Mind, body, spirit, tacos
I began seeing a therapist in earnest for the first time in December. My SXSW reporter’s lens is colored by a trendy self-help book that he recommended: The Inside Out Revolution, built on the teachings of Scottish philosopher Sydney Banks. It jives with Chopra’s writing in self-help books such as The 7 Spiritual Laws of Success. Ditto the popular Waking Up meditation app that my therapist strongly suggested I download.
They all remove religion from spirituality and run on the notion that we’re just waves in a giant ocean of consciousness.
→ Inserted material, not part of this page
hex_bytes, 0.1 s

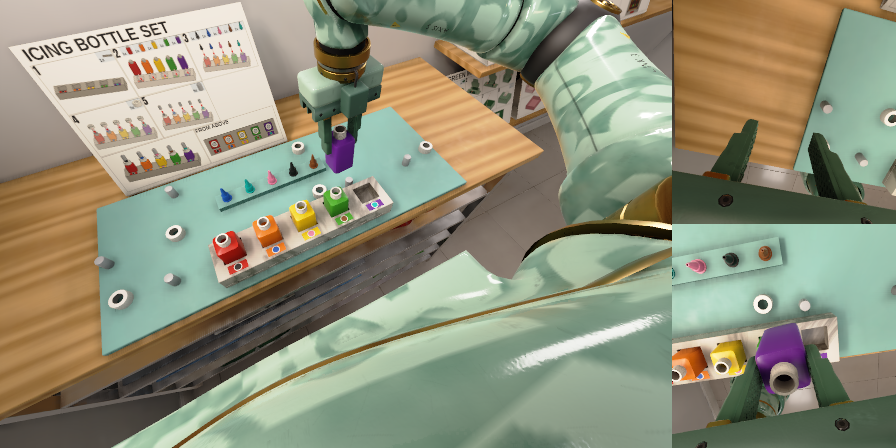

To be well, we just need to default to our “factory defaults” like a smartphone, as Inside Out author and viral TED Talk dude Michael Neill writes. That’s because we are the universe and we’re here to let our light shine, spread love, generate abundance.
Doing psychedelics can help us see the dang kaleidoscope itself, apparently. Or as Chopra told SXSW, the “nonlinear transpersonal reordering of space-time” as a “holographic representation of the universe” wherein you realize that “you are that.”
“You are not just a drop in the ocean, you are also the ocean,” he emphasized.
In his 7 Laws book, Chopra takes it a step further and thinks we’re here to fulfill a purpose, a dharma.
At the Aimi launch party, for a music app that plays you AI-composed mood music, Canadian electronic duo Bob Moses performed in front of an AI-powered installation of 10,000 LED lights.
“Let’s party before AI comes for our jobs,” singer Tom Howie riffed onstage, apparently fulfilling his dharma as a begrudging ambassador between past and future.
Will a more meditative SXSW move thought leaders inward? Will panels like “Getting Real About Mental Health in Startups” help the tech sector find its dharma and serve humanity in earnest? It’s more noble than crypto.